Un même trajet répété chaque jour, des horaires identiques, un fourgon simplement semi-blindé et surtout la présence dans le véhicule d’une «tige» permettant une ouverture manuelle, rendue nécessaire par un dysfonctionnement technique: le président de la cour d’assises du Rhône Eric Chalbos a relevé les interrogations sur les «failles de sécurité», qui ont permis ce braquage au butin record.
Six hommes, âgés de 32 ans à 47 ans au moment des faits, sont jugés toute la semaine pour «vol en bande organisée avec arme» et «enlèvement et séquestration». Trois d’entre eux sont absents, en fuite depuis un an et sous mandat d’arrêt. Ils sont accusés d’avoir attaqué, le 24 mai 2017, un fourgon de la société Loomis sur l’autoroute entre Genève et Lausanne en se faisant passer pour des policiers, équipés de brassards et de gyrophares.
Cette nuit-là, des braqueurs enferment, sous la menace de fusils d’assaut, les convoyeurs dans les coffres de deux voitures. Une fois du côté français de la frontière, ils contraignent l’un d’entre eux à ouvrir le fourgon grâce au dispositif manuel de la «tige» dont ils connaissaient l’existence et qui, insérée proprement, permettait l’ouverture de la porte latérale.
La tige était une info confidentielle
L’existence de cette «tige» était «une information confidentielle et quelqu’un l’a fait passer» aux braqueurs, a affirmé mercredi le directeur de la sécurité Europe du transporteur de fonds Loomis, Rui Teixeira, entendu comme témoin.

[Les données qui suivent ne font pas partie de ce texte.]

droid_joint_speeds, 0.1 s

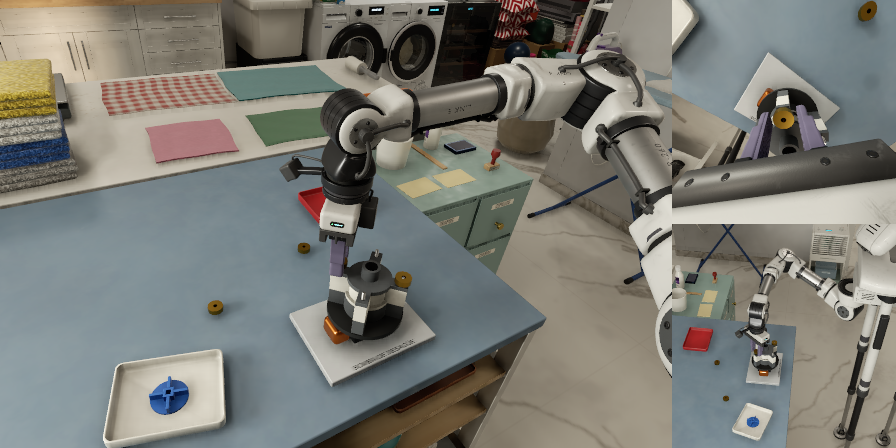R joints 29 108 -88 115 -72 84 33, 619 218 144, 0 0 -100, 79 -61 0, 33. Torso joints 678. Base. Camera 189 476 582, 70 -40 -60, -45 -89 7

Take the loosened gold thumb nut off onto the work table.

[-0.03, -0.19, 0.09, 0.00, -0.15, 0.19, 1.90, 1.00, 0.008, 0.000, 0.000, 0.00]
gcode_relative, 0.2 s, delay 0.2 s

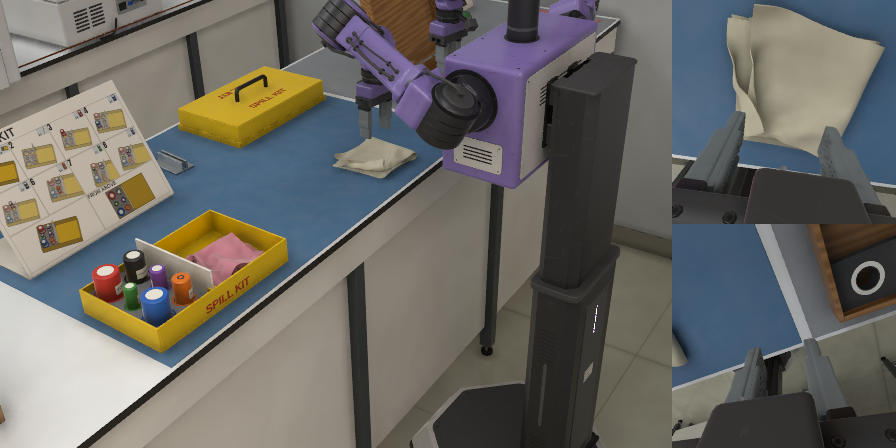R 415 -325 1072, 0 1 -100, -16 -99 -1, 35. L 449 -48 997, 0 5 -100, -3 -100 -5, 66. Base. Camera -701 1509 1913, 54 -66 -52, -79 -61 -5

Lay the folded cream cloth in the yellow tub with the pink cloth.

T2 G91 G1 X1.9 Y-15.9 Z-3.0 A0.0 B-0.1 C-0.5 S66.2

Au centre de sécurité genevois de la multinationale, les murs étaient trop épais et empêchaient l’ouverture télécommandée des fourgons, contrairement à la procédure. Pour répondre au «problème qui n’était pas récent et n’avait pas été résolu, les équipes avaient trouvé cette façon de débloquer» les portes, a expliqué le témoin. Au moins trois fourgons étaient concernés.
Un risque «vraiment bas» en Suisse
«Le niveau de risque de la Suisse jusqu’à 2017 était vraiment bas», incomparable avec la France voisine, a-t-il également soutenu face aux questions du président de la cour et des avocats de la défense. «D’autres sociétés avaient des sécurités aussi faibles que la nôtre», a-t-il justifié, affirmant qu’en 16 ans de métier à l’époque, il s’agissait de son premier braquage en terre suisse.
Autre sujet qui a posé question: l’inefficacité des alarmes et l’absence de suivi du véhicule. Ni l’alarme enclenchée automatiquement lors de l’ouverture du véhicule, ni celle silencieuse qu’un des convoyeurs dit avoir activée manuellement, n’ont été reçues par la société.
Un brouilleur pour neutraliser les alarmes?
«On a un souci à 2h50, il n’y a plus rien qui remonte», a expliqué le directeur de la sécurité. Dernier bornage du GPS du fourgon: le moteur du véhicule a été coupé à 2h50 sur l’autoroute et a été rallumé moins de deux minutes plus tard, le dernier signal reçu. «La seule explication, c’est la présence d’un brouilleur d’onde sur place» a-t-il avancé devant la cour.
Les six malfaiteurs, «agrégation de deux équipes», l’une lyonnaise et l’autre d’Annecy selon les enquêteurs, étaient sans le savoir sous surveillance depuis neuf mois et ont été arrêtés en flagrant délit quatre heures après les faits dans une villa de Haute-Savoie.
Ils étaient en possession d’un conséquent volume de billets de différentes devises, l’équivalent de neuf grands sacs pleins de La Poste qui a nécessité deux jours de comptage aux experts entendus par la cour, ainsi que des lingots d’or et des milliers de pierres précieuses, pour un pactole total estimé à 40 millions de francs suisses.
Les réquisitions sont attendues jeudi et le verdict vendredi. Les cinq accusés récidivistes encourent la perpétuité, le sixième entre 20 et 30 ans de réclusion criminelle.